An asylum seeker’s story: journey to Australia
Dr Waleed Alkhazrajy fled his native Iraq 15 years ago. Saddam Hussein’s regime had ordered him to cut off the ears of army deserters or brand their foreheads with a cross. He chose not to, which meant he had to leave or face torture or death.
So he left. In Jordan he made contact with people smugglers – his family raised the $15,000 the smugglers demanded to take him to Australia via Malaysia and Indonesia.
Now an anaesthetist in Adelaide, he told The Punch what life was like on that boat.
“On the boat it’s really scary, really terrifying. You know that the boat, with you in it, has a chance to capsize or send you to your death at any moment.
That’s how it feels. You think “I’m going to die in the next minute”.
That’s it. I couldn’t swim. It’s a wide sea. It’s a boat made of wood.
It’s not an equipped boat. You can rest assured there’s no navigation equipment or telecommunication equipment or even a well-trained crew that can pull you to safety if something happens.
The whole time you feel like you’re being chased. The fear of being a man or a person who hasn’t done anything wrong but at the same time everybody wants to have a go at you and sentence you to death or torture you.

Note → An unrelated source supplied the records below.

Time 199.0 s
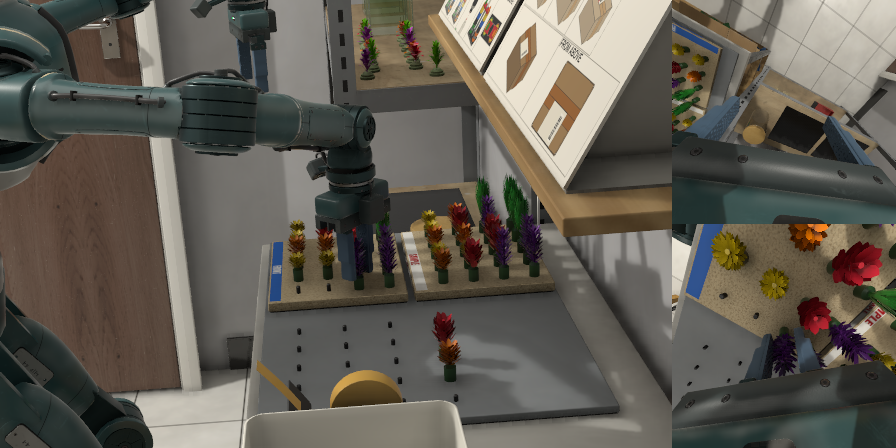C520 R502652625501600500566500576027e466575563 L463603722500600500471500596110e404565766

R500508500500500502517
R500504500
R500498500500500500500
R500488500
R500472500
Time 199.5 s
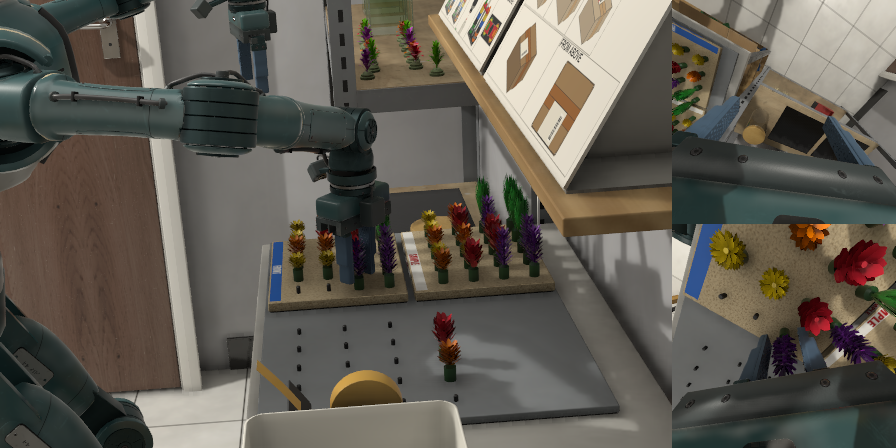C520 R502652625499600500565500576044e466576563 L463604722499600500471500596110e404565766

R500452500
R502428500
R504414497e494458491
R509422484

Then you’re with people you don’t want to be with – the people smugglers, people who are taking your money with a promise. It’s a dark world.
I had no alternative. No country would give me rights. Rights to live, rights to work.

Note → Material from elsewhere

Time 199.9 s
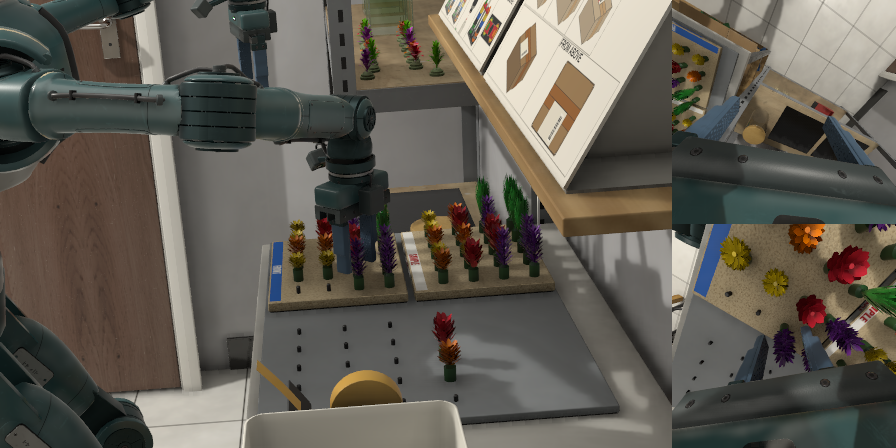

I was 27, 28. I was being chased although I wasn’t doing anything wrong and if I was captured I’d be tortured.
In my country you can be tortured every day. Every day of your life. So I needed to leave.

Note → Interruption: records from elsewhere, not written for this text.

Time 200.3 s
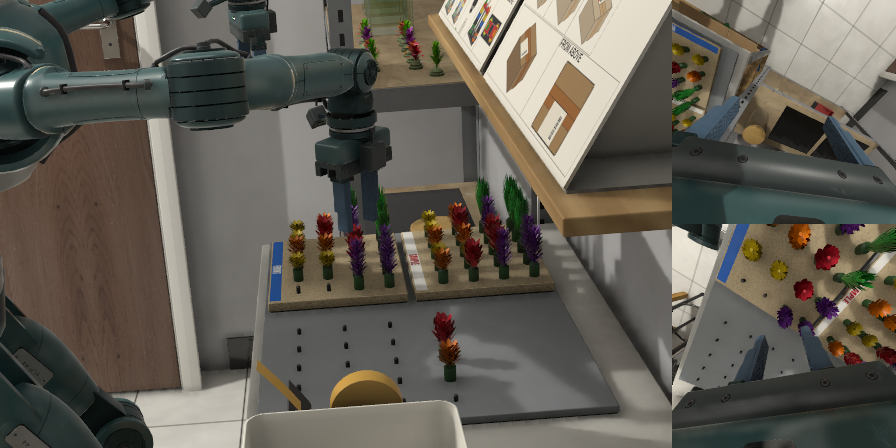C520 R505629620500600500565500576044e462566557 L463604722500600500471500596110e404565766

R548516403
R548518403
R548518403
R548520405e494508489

So you get on this boat and say: “if I make it, I make it”.
I was almost like a drugged person when I saw that boat. I don’t remember making an assessment of it.
It was dark and I was numb, I was in denial. All these feelings you can have. I was scared.
I couldn’t make an assessment of the seaworthiness.
We were lucky. It wasn’t that rough. It was good sailing conditions.
At Christmas Island… words would not be enough to describe what they went through in the last few moments of their journey.
My thoughts are with them, their families, their loved ones. With the people who are injured, with those who are still alive.
It’s not a light decision that they make … The amount of desperation they have which pushes them into this decision is enormous. A small child doesn’t want to go through an operation but there’s no other choice.
I just want the Australian people to understand the amount of pressure and desperation for these people to make this journey.”
Dr Alkhazrajy tells more of his story in the latest Australian and New Zealand College of Anaesthetists Bulletin.